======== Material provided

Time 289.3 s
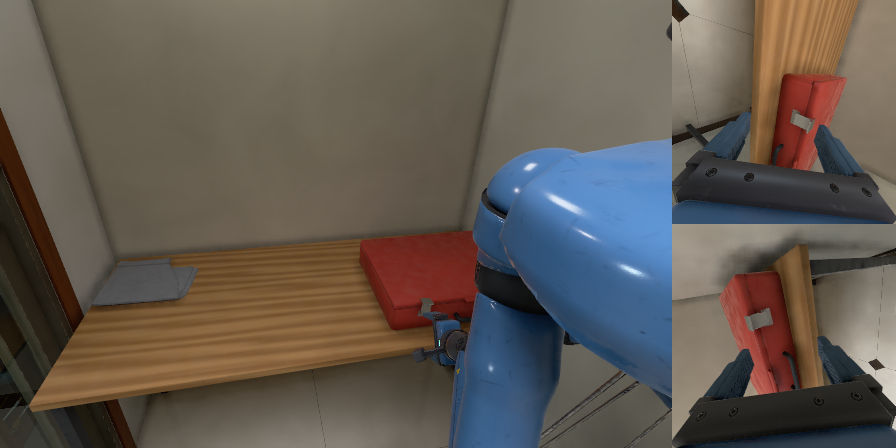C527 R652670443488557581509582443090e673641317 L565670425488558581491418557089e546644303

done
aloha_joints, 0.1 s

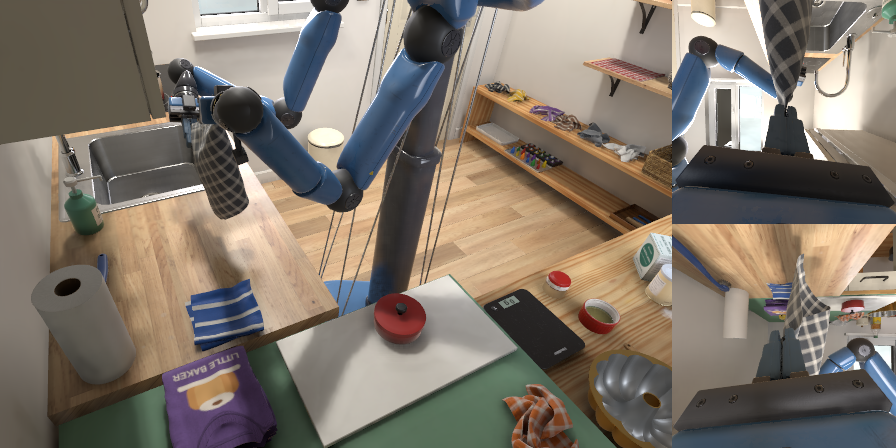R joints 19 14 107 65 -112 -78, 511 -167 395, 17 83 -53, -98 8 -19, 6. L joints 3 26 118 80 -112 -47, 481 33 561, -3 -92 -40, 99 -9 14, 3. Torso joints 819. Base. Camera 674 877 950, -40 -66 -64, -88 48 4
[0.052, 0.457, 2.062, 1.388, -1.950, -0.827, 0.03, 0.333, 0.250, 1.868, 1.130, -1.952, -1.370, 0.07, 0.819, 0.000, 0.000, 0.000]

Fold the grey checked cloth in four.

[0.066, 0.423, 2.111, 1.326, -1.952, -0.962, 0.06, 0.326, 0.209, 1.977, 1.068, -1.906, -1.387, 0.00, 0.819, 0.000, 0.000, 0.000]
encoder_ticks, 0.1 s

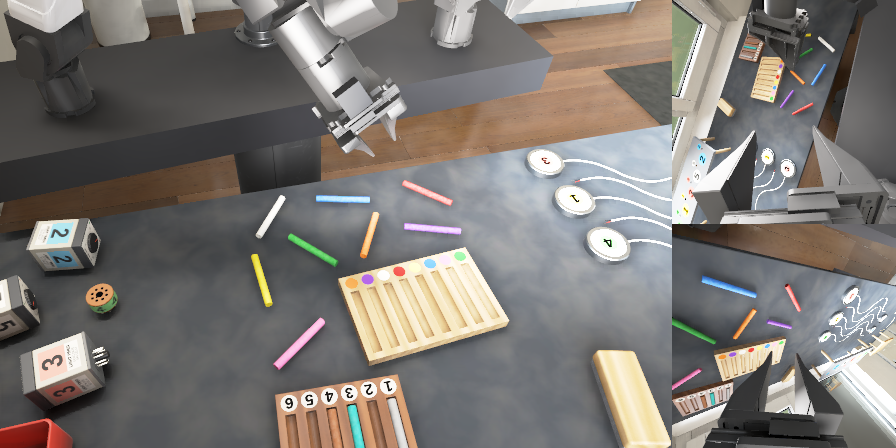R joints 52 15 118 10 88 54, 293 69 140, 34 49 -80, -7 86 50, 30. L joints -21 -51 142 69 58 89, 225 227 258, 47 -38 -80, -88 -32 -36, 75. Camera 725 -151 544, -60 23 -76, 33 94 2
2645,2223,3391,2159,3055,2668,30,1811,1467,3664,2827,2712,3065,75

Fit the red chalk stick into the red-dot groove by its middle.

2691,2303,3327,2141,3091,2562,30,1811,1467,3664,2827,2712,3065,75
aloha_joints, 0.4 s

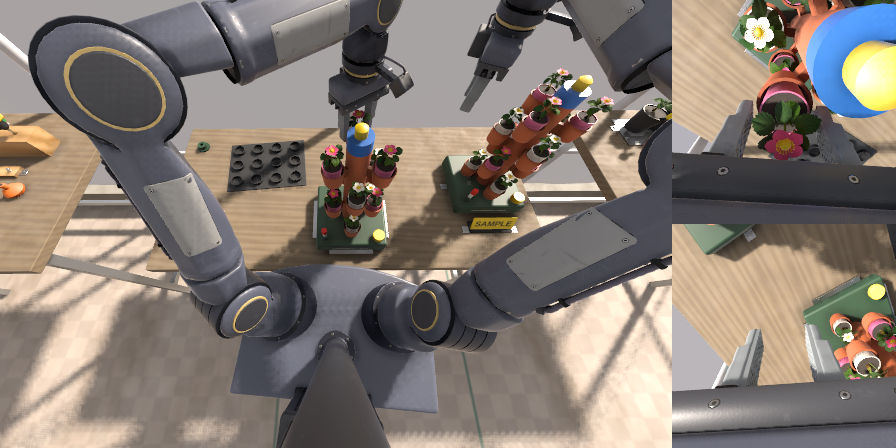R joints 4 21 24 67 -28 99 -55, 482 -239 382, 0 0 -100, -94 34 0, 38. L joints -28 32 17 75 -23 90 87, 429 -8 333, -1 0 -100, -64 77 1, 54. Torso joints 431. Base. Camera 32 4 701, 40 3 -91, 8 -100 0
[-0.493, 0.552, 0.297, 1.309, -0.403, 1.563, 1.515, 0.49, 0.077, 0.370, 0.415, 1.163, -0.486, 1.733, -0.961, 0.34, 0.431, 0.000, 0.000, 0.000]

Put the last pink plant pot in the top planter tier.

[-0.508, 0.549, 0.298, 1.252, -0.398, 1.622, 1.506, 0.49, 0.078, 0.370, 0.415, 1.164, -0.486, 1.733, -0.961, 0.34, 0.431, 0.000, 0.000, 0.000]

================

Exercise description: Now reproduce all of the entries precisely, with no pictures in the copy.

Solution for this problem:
Time 289.3 s
C527 R652670443488557581509582443090e673641317 L565670425488558581491418557089e546644303

done
aloha_joints, 0.1 s

R joints 19 14 107 65 -112 -78, 511 -167 395, 17 83 -53, -98 8 -19, 6. L joints 3 26 118 80 -112 -47, 481 33 561, -3 -92 -40, 99 -9 14, 3. Torso joints 819. Base. Camera 674 877 950, -40 -66 -64, -88 48 4
[0.052, 0.457, 2.062, 1.388, -1.950, -0.827, 0.03, 0.333, 0.250, 1.868, 1.130, -1.952, -1.370, 0.07, 0.819, 0.000, 0.000, 0.000]

Fold the grey checked cloth in four.

[0.066, 0.423, 2.111, 1.326, -1.952, -0.962, 0.06, 0.326, 0.209, 1.977, 1.068, -1.906, -1.387, 0.00, 0.819, 0.000, 0.000, 0.000]
encoder_ticks, 0.1 s

R joints 52 15 118 10 88 54, 293 69 140, 34 49 -80, -7 86 50, 30. L joints -21 -51 142 69 58 89, 225 227 258, 47 -38 -80, -88 -32 -36, 75. Camera 725 -151 544, -60 23 -76, 33 94 2
2645,2223,3391,2159,3055,2668,30,1811,1467,3664,2827,2712,3065,75

Fit the red chalk stick into the red-dot groove by its middle.

2691,2303,3327,2141,3091,2562,30,1811,1467,3664,2827,2712,3065,75
aloha_joints, 0.4 s

R joints 4 21 24 67 -28 99 -55, 482 -239 382, 0 0 -100, -94 34 0, 38. L joints -28 32 17 75 -23 90 87, 429 -8 333, -1 0 -100, -64 77 1, 54. Torso joints 431. Base. Camera 32 4 701, 40 3 -91, 8 -100 0
[-0.493, 0.552, 0.297, 1.309, -0.403, 1.563, 1.515, 0.49, 0.077, 0.370, 0.415, 1.163, -0.486, 1.733, -0.961, 0.34, 0.431, 0.000, 0.000, 0.000]

Put the last pink plant pot in the top planter tier.

[-0.508, 0.549, 0.298, 1.252, -0.398, 1.622, 1.506, 0.49, 0.078, 0.370, 0.415, 1.164, -0.486, 1.733, -0.961, 0.34, 0.431, 0.000, 0.000, 0.000]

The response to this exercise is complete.